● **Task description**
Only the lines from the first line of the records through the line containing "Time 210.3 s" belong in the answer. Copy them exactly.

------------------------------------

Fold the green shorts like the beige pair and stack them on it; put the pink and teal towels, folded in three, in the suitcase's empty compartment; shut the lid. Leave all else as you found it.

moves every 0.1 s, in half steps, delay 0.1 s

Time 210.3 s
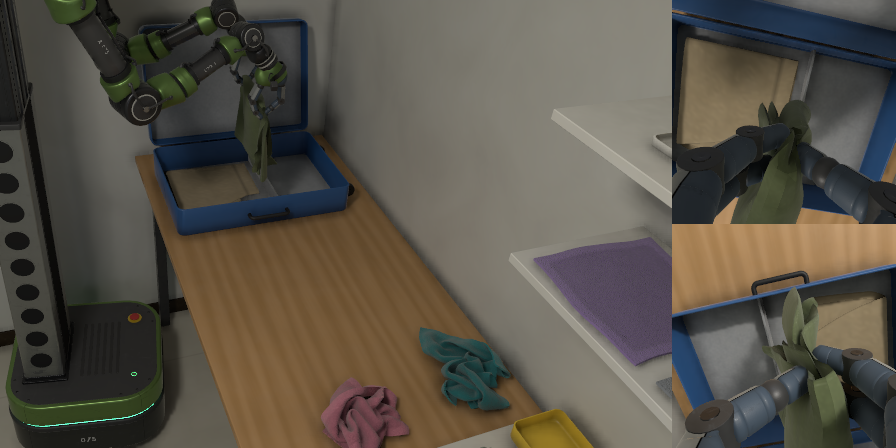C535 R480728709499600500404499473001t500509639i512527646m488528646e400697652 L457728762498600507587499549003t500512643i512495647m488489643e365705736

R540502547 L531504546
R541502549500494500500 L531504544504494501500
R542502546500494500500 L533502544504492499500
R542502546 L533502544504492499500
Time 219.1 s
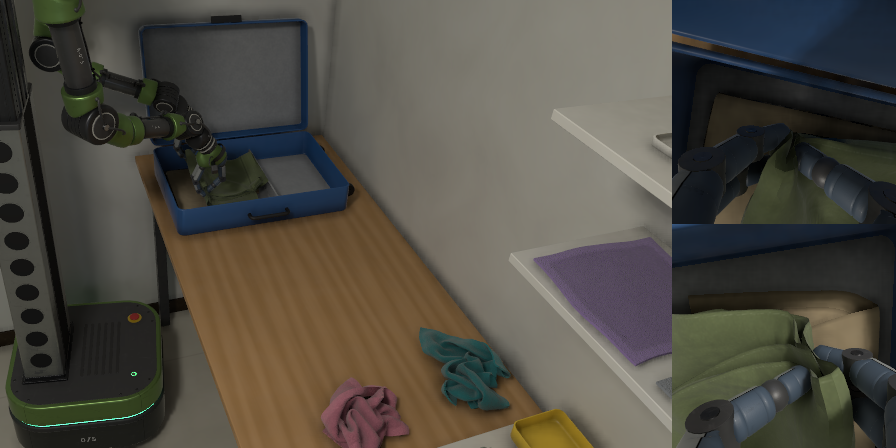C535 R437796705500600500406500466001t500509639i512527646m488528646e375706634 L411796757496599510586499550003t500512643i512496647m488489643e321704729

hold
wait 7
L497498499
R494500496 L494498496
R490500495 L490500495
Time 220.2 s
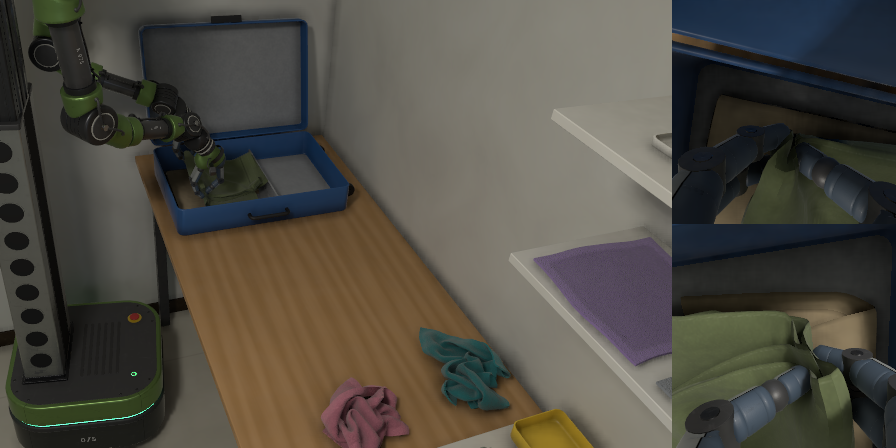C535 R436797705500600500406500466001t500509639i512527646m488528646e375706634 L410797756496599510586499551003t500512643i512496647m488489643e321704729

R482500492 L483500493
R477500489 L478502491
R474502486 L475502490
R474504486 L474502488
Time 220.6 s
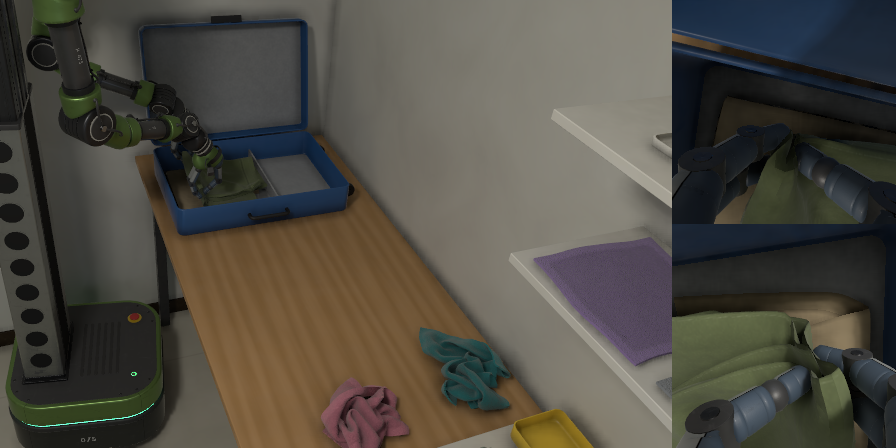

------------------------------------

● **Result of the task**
Fold the green shorts like the beige pair and stack them on it; put the pink and teal towels, folded in three, in the suitcase's empty compartment; shut the lid. Leave all else as you found it.

moves every 0.1 s, in half steps, delay 0.1 s

Time 210.3 s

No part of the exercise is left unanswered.